有益な情報とは言い難いかもしれませんが、読み物の一つとして読んでいただけたら幸いです。

ちなみに自己ベスト10秒81の4流が書いています。悪しからず…。

前提として「正解」はありませんが…

私自身「絶対的にこれが正しいという手法はない」というスタンスです。個々人で年齢、体格や現時点でも持ちタイムも全く違うはずです。

世の中には優れた教本もありますが、あれは速く走るための要素を最大公約数的に解説しているものです。いわば、目的地の大まかな位置が示されている地図といえましょう。実際に現在位置を見定めルートを設定し、踏破するのは自分自身です。

「来シーズン10秒台を狙えるレベル」は11秒台前半

10秒台に突入できない、あるいはできなかった選手のほとんどは「時間が足りなかった」のではないかと思っています。学生としてスポーツに打ち込める時間は、思うよりずっと短いといえます。

高校生で「来シーズン10秒台を狙いたい!」と考えたとき、シーズン中にはどの程度のタイムを出しておくべきか。最低11秒5は切っておくべきと考えます。

身長の伸びが止まっている場合や大学生・社会人は11秒3を切れる状態が望ましいと思います。あくまで個人の皮膚感覚です。悪しからず。

トレーニングサイクルの話

極論を言えば「小賢しいことを4の5の言わず、ガンガン走って死ぬほど筋トレしなさい」という話になります。 これだけでは余りに不親切なので、もう少し掘り下げて書きます。

練習記録は付けていますか

この記事を読んでいる皆さん、練習記録を付けていますか?

断言します。

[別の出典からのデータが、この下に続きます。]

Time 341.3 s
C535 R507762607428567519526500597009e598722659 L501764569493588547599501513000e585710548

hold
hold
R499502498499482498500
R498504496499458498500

成長期の選手であれば、練習記録を付けてPlan(計画)→Do(実行)→Check(評価)→Act(改善)のPDCAサイクルがキチッと回っていれば記録は伸びていきます。 

参考までに100m10秒58を持つ秋田 氏のブログではこのように書かれています。

(前略)
これまで練習で100mのタイムを計ることは滅多になかったが、今年は違う。ほとんど全ての練習をタイム計測し、練習日誌をつけ、管理した。
そのタイムを出した時の感覚、体調、筋肉の張り具合いなど気付いたことは全てメモした。
全てをメモし、何度も見返し、改善点を探し、それを次の練習で意識して走ってみる。また記録を取る。
それを繰り返していくうちに、練習での記録は抜群に伸びていった。

10秒台で走るための練習法。 | あきたやんドットコム より引用

秋田 氏の場合は10秒台突入というよりはその先の段階なので、高強度・スピード練寄りですね。

細かく記録しようとすると失敗する

「練習日記をつけよう」と思ったとき、陥りがちなのが「やたら細かく項目を設定し、面倒になって結局続かない」という現象です。

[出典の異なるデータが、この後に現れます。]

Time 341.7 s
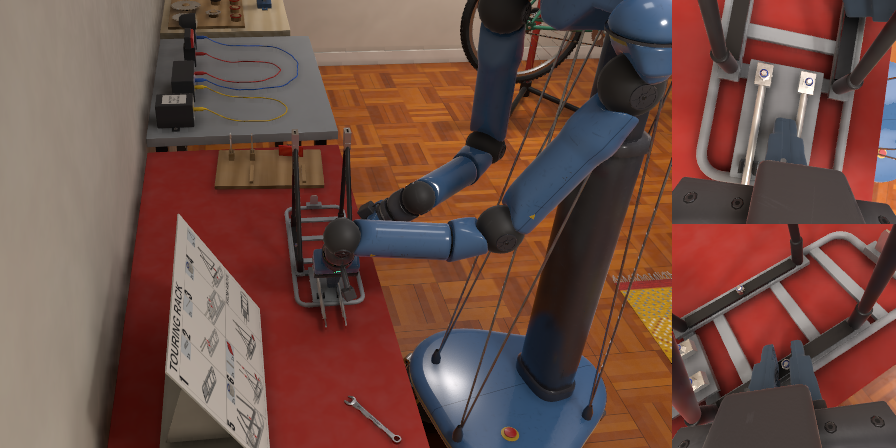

毎日の体重やら食事メニューやら調子を5段階評価で書く欄を設けたり…というのは、やり始めは必要ありません。「コレは必要だな」と思えば後から追加すれば良いのです。

「何に使うのか目的がハッキリしない」項目や数値をとって記入し続けるのは、ただの苦行です。まずはスマホアプリのメモ帳でも良いですし、一言二言からでも書いてみましょう。

「当たり前の基準」を上げていく

強豪校などは環境が良好なのも記録向上の一因ですが、上記サイクルの中の試行錯誤をものすごく圧縮しています。指導者の先生がその仕組みを作っているのか、部の風土なのかはそれぞれですが…。

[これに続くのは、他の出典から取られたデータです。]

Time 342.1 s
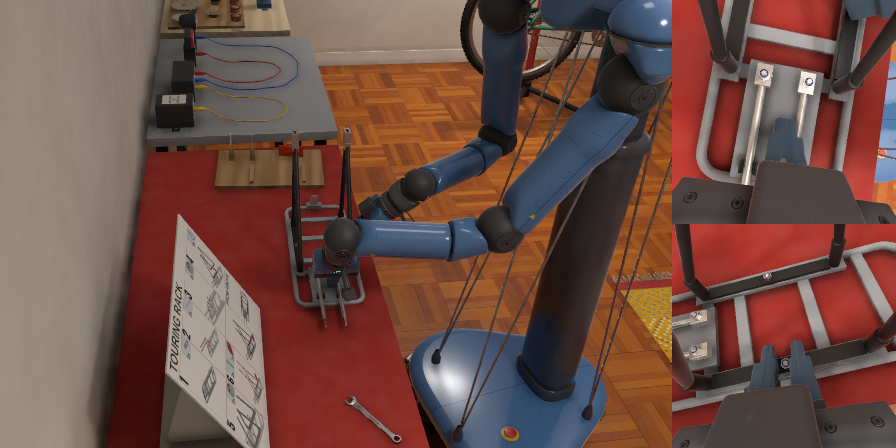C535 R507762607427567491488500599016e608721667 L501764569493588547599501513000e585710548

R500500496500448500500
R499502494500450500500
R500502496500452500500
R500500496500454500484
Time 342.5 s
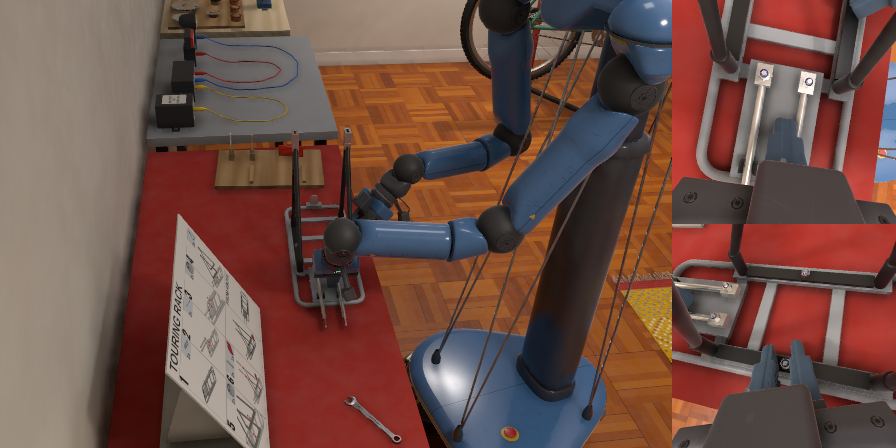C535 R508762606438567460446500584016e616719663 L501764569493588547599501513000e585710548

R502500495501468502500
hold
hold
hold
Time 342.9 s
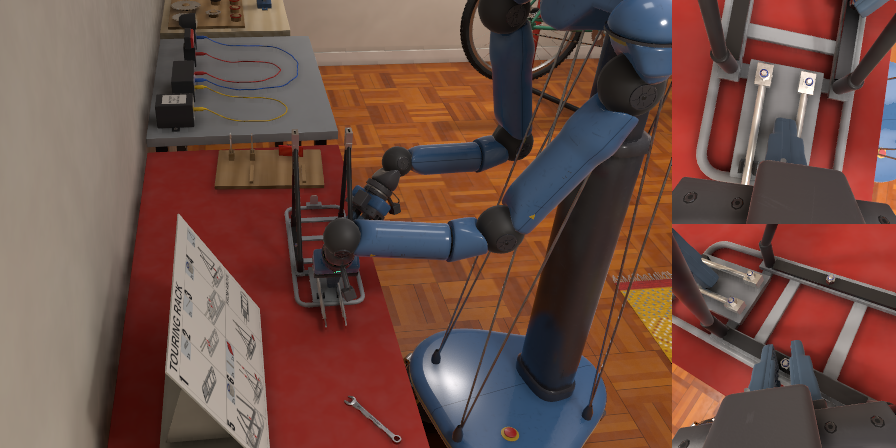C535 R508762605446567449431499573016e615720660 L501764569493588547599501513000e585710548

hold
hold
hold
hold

月並みな表現ですが、10秒台突入には技術・フォーム以前に「当たり前のことを、当たり前に」み上げていくこと、またはその環境を自分で作り出すことが大切です。

ネット上では「誰でも100m10秒台で走れる!それにはちょっとしたコツが…」みたいな情報商材が散見されますが、うるせータコって感じです。

ざっくりした感覚の話 

今の時代、YoutubeやTwitterなどでは高画質な動画が見られます。やはり人気があるのは9秒台を叩き出す1流スプリンターの動画ですが、一度10秒8〜9台の方の動画を探してみましょう。

意外と動きが粗く見えませんか?

「全くアラが見えない」という人は10秒台到達までもう少しかかるレベルの選手だと思います。私も中学生で12秒台のときに全日中の10秒9の動画を見て「え?直すところ無くない?むしろ9秒台の人とかどうなってんの…?」って感じになりました。 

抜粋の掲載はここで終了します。